Behind the Camera at AAS

Behind the Camera at the 2022 Association for Asian Studies Annual Conference, Honolulu, Hawai’i.

At the 2022 Association for Asian Studies Annual Conference, Behind the Camera was featured on the roundtable panel, “Japanese Visual Culture in the Digital Humanities: Strategies for Engagement, Accessibility, and Design.” Participants in the panel addressed a series of questions regarding how digital humanities projects can provide new opportunities to expand engagement with Japanese visual culture, as well as what some of the key challenges are in designing and coordinating platforms that engage diverse audiences in multiple languages and visual formats. This roundtable provided the opportunity to present and discuss projects published in the last decade that have broadened access to the study of Japanese visual culture, including Behind the Camera.

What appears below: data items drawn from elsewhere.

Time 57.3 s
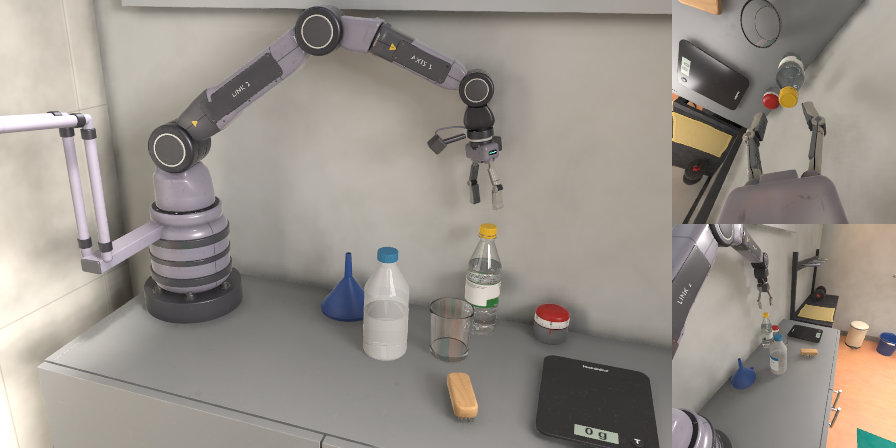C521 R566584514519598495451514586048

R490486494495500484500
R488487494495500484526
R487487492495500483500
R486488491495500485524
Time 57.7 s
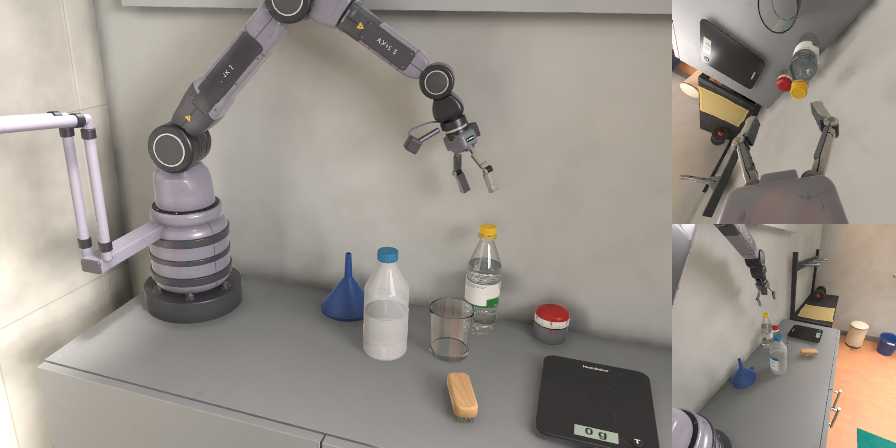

“Technologies of seeing are all processes of design that require choices about what is worthy of being seen.”

STEVEN GEOFREY
SOFTWARE DEVELOPER, HARVARD UNIVERSITY
Ellen Sebring, as Creative Director of MIT’s Visualizing Cultures (VC), discussed the development of the platform and scholarly collaborations that form the project, which celebrates its 20th anniversary in 2022. Drawing on examples from the visual innovations that VC has made, she showed how the platform bridges traditional and digital scholarship and how unexpected relationships emerge in image-driven research. Shigeru Miyagawa (MIT) reflected on the challenges of creating opportunities for increased user engagement and interaction with visual materials through two examples that VC undertook: 1) clearing copyright for the image database under Creative Commons by working with nearly 200 museums and private collections; and 2) developing an extensive curriculum and offering workshops nationwide for pre-college teachers. Rika Hiro (USC) introduced the process and challenges of organizing an online exhibition with students by using a largely unprocessed archival collection of early twentieth-century Japanese posters, resulting in the Scalar website, Unpinning History. Steven Geofrey (Harvard) thoughtfully addressed the challenges of using data visualization to deconstruct, interrogate, and interact with textual artifacts of material and visual culture, including Japanese textbooks, news media, and survey data that appear in his projects Atomic Narratives and Sono Toki. Finally, Carrie Cushman (University of Hartford) brought to the conversation issues around making the histories of women in photography accessible through bilingual teaching modules that consist of video lectures, annotated bibliographies, and image galleries. In a lively conversation about different aspects of these varied digital humanities projects, each member of the roundtable reflected on successful strategies, user feedback, and challenges in designing public-facing platforms.